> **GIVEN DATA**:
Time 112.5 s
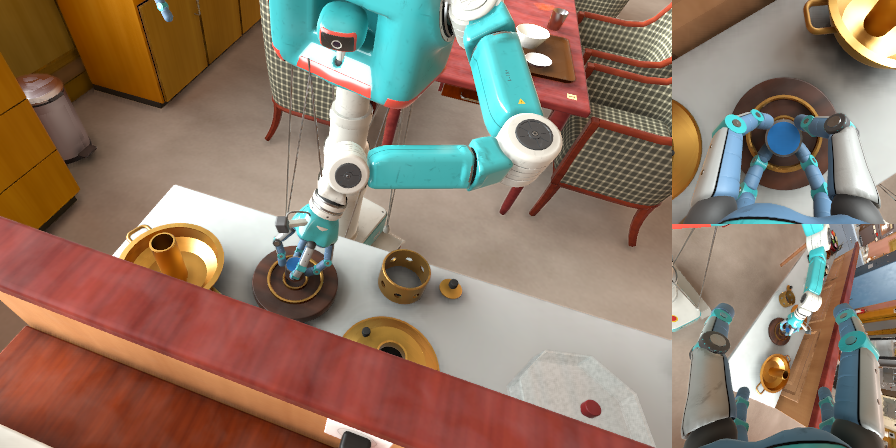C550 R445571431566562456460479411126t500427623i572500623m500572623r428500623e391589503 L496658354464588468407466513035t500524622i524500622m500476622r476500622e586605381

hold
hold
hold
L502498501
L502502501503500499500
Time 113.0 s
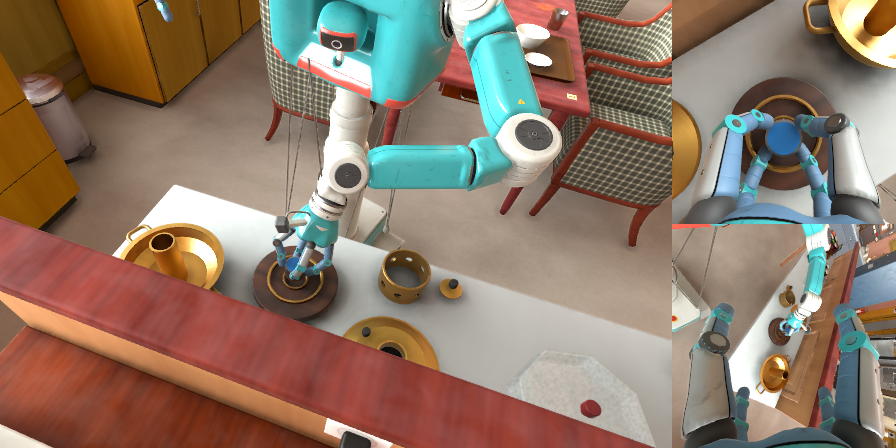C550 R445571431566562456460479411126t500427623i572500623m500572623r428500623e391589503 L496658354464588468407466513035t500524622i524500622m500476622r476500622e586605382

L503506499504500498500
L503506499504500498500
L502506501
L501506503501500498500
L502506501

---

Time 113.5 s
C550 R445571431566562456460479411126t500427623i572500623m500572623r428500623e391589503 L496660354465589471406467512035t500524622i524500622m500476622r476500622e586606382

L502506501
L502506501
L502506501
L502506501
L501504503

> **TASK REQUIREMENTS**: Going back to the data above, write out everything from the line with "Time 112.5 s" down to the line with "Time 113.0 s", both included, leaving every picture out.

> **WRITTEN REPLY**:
Time 112.5 s
C550 R445571431566562456460479411126t500427623i572500623m500572623r428500623e391589503 L496658354464588468407466513035t500524622i524500622m500476622r476500622e586605381

hold
hold
hold
L502498501
L502502501503500499500
Time 113.0 s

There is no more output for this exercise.